WHAT WAS CLAIMED
Investment has fallen off a cliff under Labor.
OUR VERDICT
False. Official data shows investment has grown under Labor and hasn't experienced a sharp decline.
AAP FACTCHECK - A Liberal MP is falsely claiming investment has fallen off a cliff under Labor.
Official data shows investment has actually risen under the Albanese government and economists told AAP FactCheck there's no evidence of a sharp fall.
Shadow defence minister Angus Taylor made the claim in a Sky News interview in late October, arguing that Labor is presiding over "endless" environmental approvals.
"Investment has fallen off a cliff under Labor, and that includes, of course, the mining industry and other resource-based industries," Mr Taylor said during the interview.
"We need to make sure that we see investment increasing."

When asked for evidence for the claim, Mr Taylor's office pointed AAP FactCheck to a 2024 Minerals Council of Australia (MCA) analysis of major resource and energy projects that was featured in a press release.
Paraphrasing the release, Mr Taylor's office said the review found major mining projects were being "put in the too-hard basket because of Australia's deteriorating investment environment".
The press release claimed $68 billion worth of projects a year were dropping off the government's list of major resources and energy projects worth over $50 million.
It said Australia was missing out on potential investment, arguing a challenging investment environment had been created by "poor policy settings".
When asked for details of this analysis, the MCA supplied AAP FactCheck with a PowerPoint presentation. This showed it was looking at the period from 2013 to 2023 - a time largely covering the coalition's last term in office.

The figures were also based on the government's annual Resources and Energy Major Projects reports, which review the major resources and energy projects in Australia.
While this tracks large investment proposals, it is not a measure of business investment across the economy.

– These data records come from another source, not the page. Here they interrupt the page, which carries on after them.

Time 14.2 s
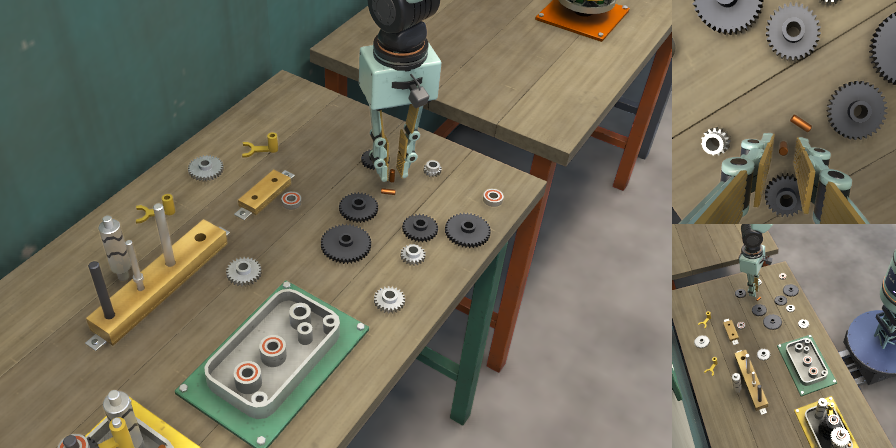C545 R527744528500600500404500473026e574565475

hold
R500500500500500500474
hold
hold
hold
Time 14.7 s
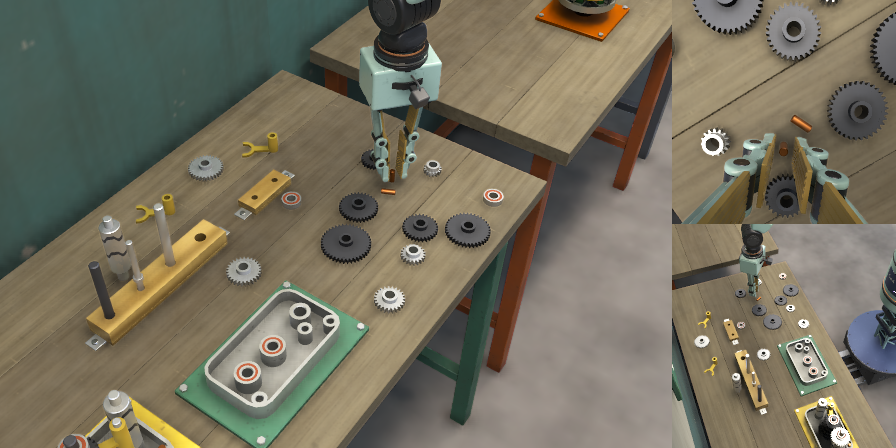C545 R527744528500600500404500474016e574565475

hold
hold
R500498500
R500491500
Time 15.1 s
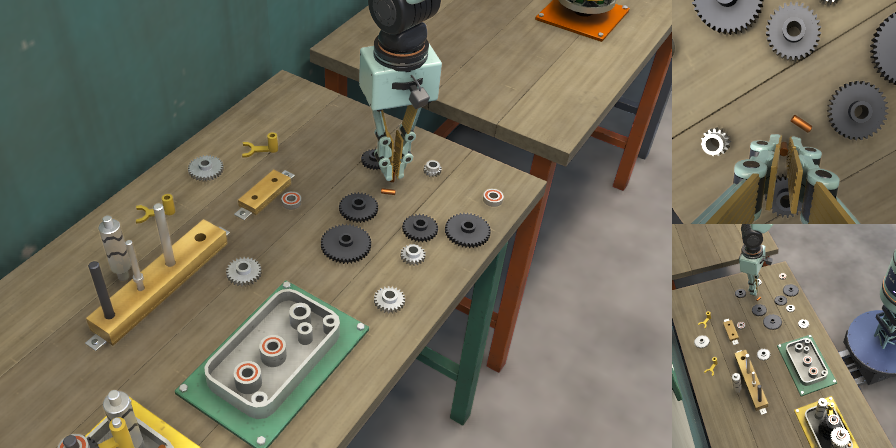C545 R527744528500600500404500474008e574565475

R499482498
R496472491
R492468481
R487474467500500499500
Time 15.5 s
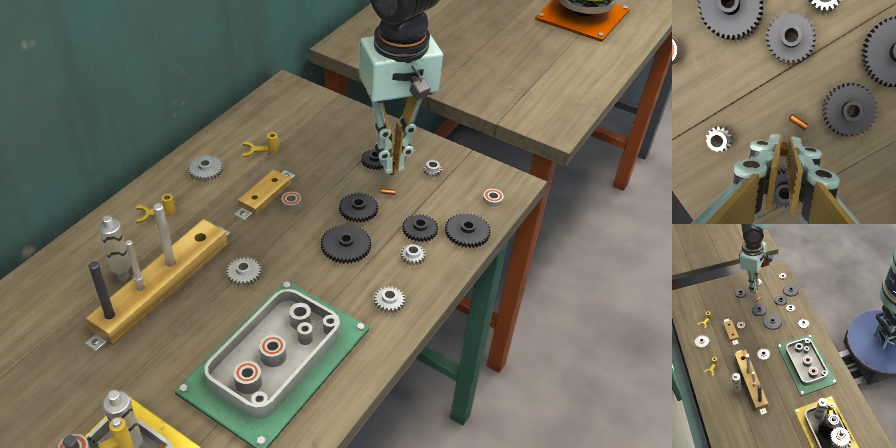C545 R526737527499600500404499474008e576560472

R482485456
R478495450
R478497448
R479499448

The figures also examine tens of billions of dollars in projects at an early planning stage that may not necessarily proceed due to a range of factors (p25).
The Australian Bureau of Statistics (ABS) tracks investment in Australia through its quarterly dataset on new capital expenditure.

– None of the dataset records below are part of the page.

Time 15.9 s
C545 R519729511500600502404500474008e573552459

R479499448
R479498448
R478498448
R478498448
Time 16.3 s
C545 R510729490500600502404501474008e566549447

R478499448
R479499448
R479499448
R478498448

The figures show business investment has increased under Labor, growing at an average quarterly rate of 1.03 per cent between June 2022 and June 2025, although investment has plateaued over the last 18 months.
Mining sector investment specifically also increased over that time period, with an average quarterly growth rate of 0.49 per cent since Labor came to government, although investment has declined slightly over the last nine months.
Stella Huangfu, a macroeconomist at the University of Sydney, said figures for new capital expenditure were a good starting point for analysing investment, but should be read alongside a separate measure of investment called fixed capital formation for a more complete picture.
Private gross fixed capital formation has also risen under Labor, growing at an average quarterly rate of 1.58 per cent, according to figures from the ABS.
Associate Professor Huangfu said the claim that investment has fallen off a cliff is "overstated", with the data pointing to a flattening out in investment activity "rather than a collapse".
"Looking at recent data, business investment in Australia has not 'fallen off a cliff'," Dr Huangfu said.
"It has moved sideways over the past year - with some quarters showing modest growth and others small declines - but there's no evidence of a sharp fall."
Economist Saul Eslake said that non-mining investment was "fairly weak" between the Global Financial Crisis (GFC) in 2008/9 and the onset of COVID-19 in 2019/20, but has since picked up noticeably.
This was partly due to "a rush to digitise" during the pandemic and the more recent uptake of artificial intelligence (AI).
Jakob Madsen, a macro-economics expert at the University of Western Australia, said Mr Taylor's claim is mistaken and that investment, including in mining, hasn't fallen sharply under Labor, notwithstanding weaker growth over the past 18 months.
Professor Madsen told AAP FactCheck that investment growth picked up after the pandemic as growth rates rebounded from lockdowns and the share market went up.
He said key investment categories, including machinery and equipment, intellectual property and buildings and structures, have all grown since mid-2022.

Over the past 18 months that investment growth has slowed markedly, something Prof Madsen said is a reflection of the current business cycle that has seen interest rates rise to reduce inflation, causing economic growth to slow.
"There's nothing unusual in that… it's more serious when it [investment] starts to drop strongly - that's where the alarm bells come out," Prof Madsen said. "There's no reason for alarm."
The particularly large increase in business investment Australia experienced over the decade to 2014 is characterised by what economists often call the mining investment boom.
Business investment then fell in the following years from those historic highs as mining construction projects were completed, signalling an end to what the Grattan Institute said (p1) in 2013 was the "investment phase" of the boom.